We attend a family reunion in upstate New York, and I tell my aunt that I'm bringing blueberry crisp. The morning of the gathering, my prep could not be easier: I had frozen a few pints of blueberries and tucked them into the cooler with our other road trip food, along with the frozen crisp topping I slapped together a few nights before we left. I had also measured out a bit of dry flour and sugar, zipped that into a plastic bag, then tucked THAT in with my casserole dish. Over some "camp coffee" my dad had improvised (our Airbnb house was outfitted with a coffee maker but mysteriously, no coffee pot), I dump the blueberries into the dish, mix in the flour & sugar with my hands, then top it with the crisp mixture. I go up to shower, get Jack dressed, come back down, and our crisp is ready.

The blueberry crisp was the only dessert that was completely gone by the end of the party.

I make another blueberry crisp when we get home, using the ill-handled blueberries we meant to snack on in the car combined with a bucketful that we picked the day after the reunion.

I make a plum-peach crisp a week later in Michigan, using more indelicately-treated stone fruit we failed to finish from the last trip.
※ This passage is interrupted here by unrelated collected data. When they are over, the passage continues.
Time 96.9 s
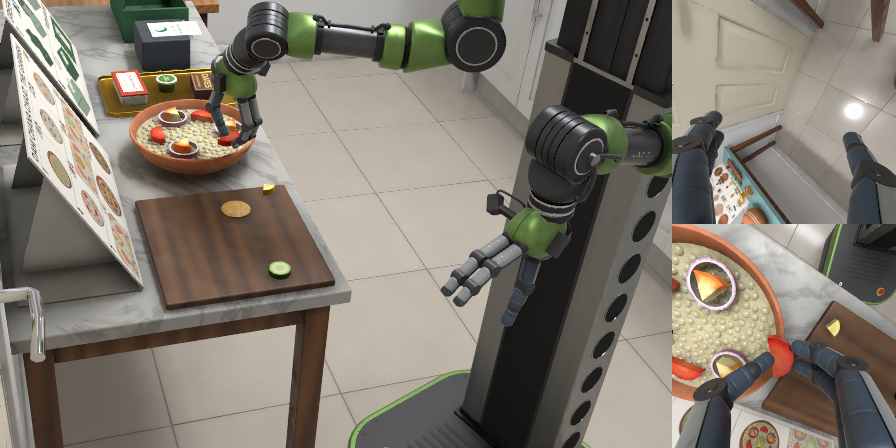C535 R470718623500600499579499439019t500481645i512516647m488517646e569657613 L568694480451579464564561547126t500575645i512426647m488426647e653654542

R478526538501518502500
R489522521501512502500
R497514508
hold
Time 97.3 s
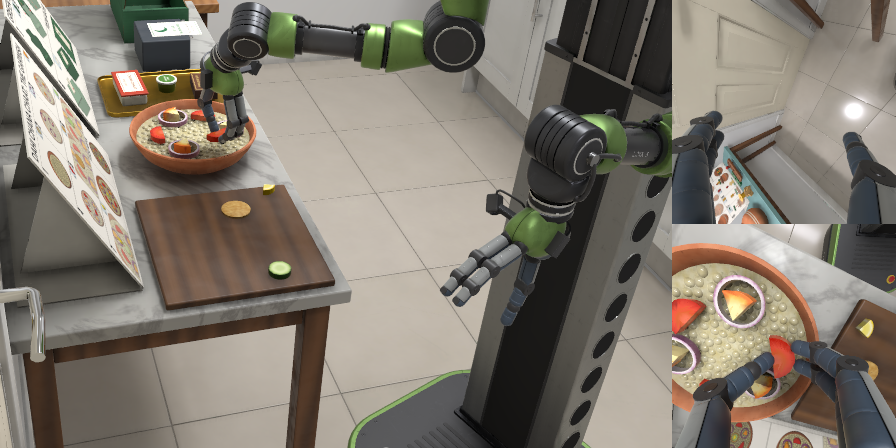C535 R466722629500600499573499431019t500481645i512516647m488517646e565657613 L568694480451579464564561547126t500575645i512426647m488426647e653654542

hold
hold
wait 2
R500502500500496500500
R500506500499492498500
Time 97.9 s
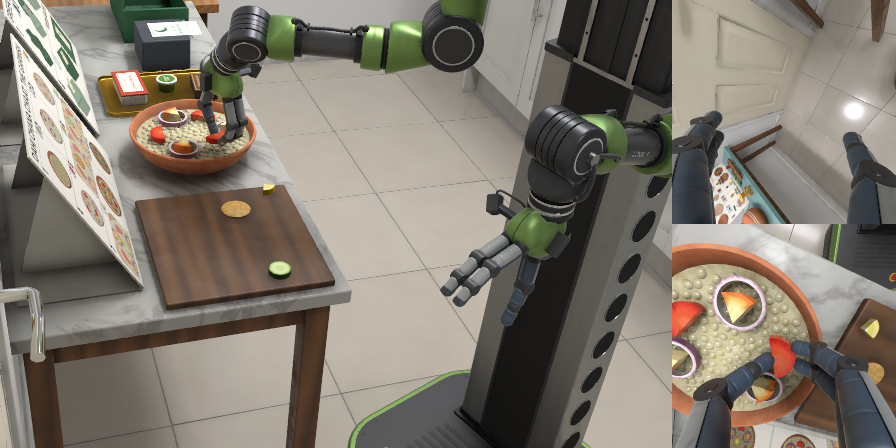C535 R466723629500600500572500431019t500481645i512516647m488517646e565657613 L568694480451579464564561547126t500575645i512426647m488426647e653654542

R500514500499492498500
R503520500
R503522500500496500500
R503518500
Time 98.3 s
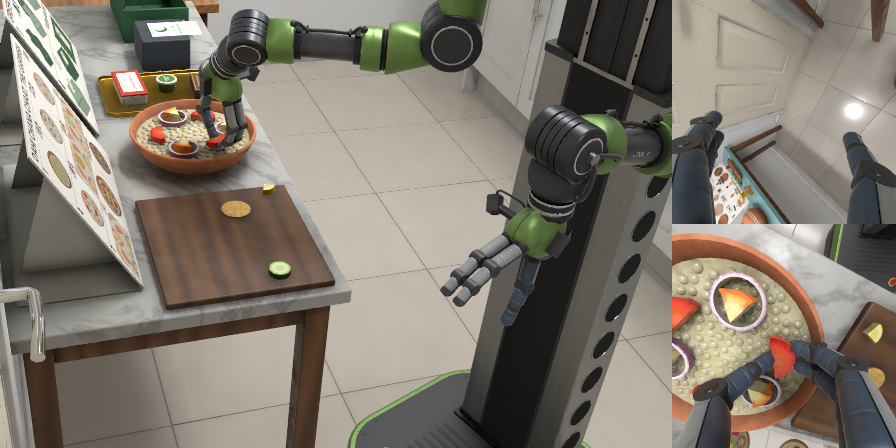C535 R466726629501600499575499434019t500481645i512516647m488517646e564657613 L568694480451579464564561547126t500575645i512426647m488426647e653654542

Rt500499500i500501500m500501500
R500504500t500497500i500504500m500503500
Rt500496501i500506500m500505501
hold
I make a peach crisp a week after that, back at home, in an attempt to put a dent in a seemingly bottomless bag of Michigan peaches we picked up from a roadside stand.

What I'm trying to say is: crisps are the cure for your summer fruit addiction. You have permission to buy whatever gorgeous, sun-dappled produce your heart desires. You can stop at every roadside stand, every farmers' market, every U-pick farm. You can eat whatever you want, juice running down your arm, over a sink or in a field or on your deck, and whatever's left, you just make a big-ass crisp with it.

(What I'm also trying to say is: I'm kind of having an extended crisp-moment right now. If it's fruit, I'm topping it with oats, butter, sugar, and flour, baking it, and eating it for every possible meal until it's gone. If it's vegetables, I'm topping it with breadcrumbs, butter, parmesan, and herbs, baking it, and - you guessed it - eating it for every possible meal until it's gone. That'll be another post for very soon.)

Ingredients

For the crisp topping (from Sweeter Off the Vine):

  • 1 cup all-purpose flour
  • 1/2 cup brown sugar, packed
  • 1/2 cup old-fashioned oats
  • 1/2 teaspoon salt
  • 1/4 teaspoon baking powder
  • 1/2 cup unsalted butter, softened slightly but still cold, cut into pieces

For the filling:

  • 4-6 cups any fruit, sliced or cut into chunks
  • 1/2 to 1 cup sugar, depending on the sweetness of the fruit
  • 2 tablespoons flour

Special equipment: any baking dish - size is up to you, depending on how much fruit you've got.

Method

Preheat oven to 400F.

You can make the crisp topping ahead of time (YAS) and even freeze it before use. Combine all of the dry crisp ingredients in a large bowl, then add the butter. I like to coat each piece of butter with the dry ingredients first so they don't all stick together. Then work the butter in with your hands, flattening it, squishing it, etc, until you've got a rough but relatively uniform texture. It's OK to have larger chunks and smaller ones - I call it done when there are no more rogue swaths of flour.

In a baking dish, combine fruit, sugar, and flour - I just mix this with my hands or a large spoon. Add crisp topping to the top, then bake for 30-45 minutes, or until the fruit is bubbling and the topping is golden.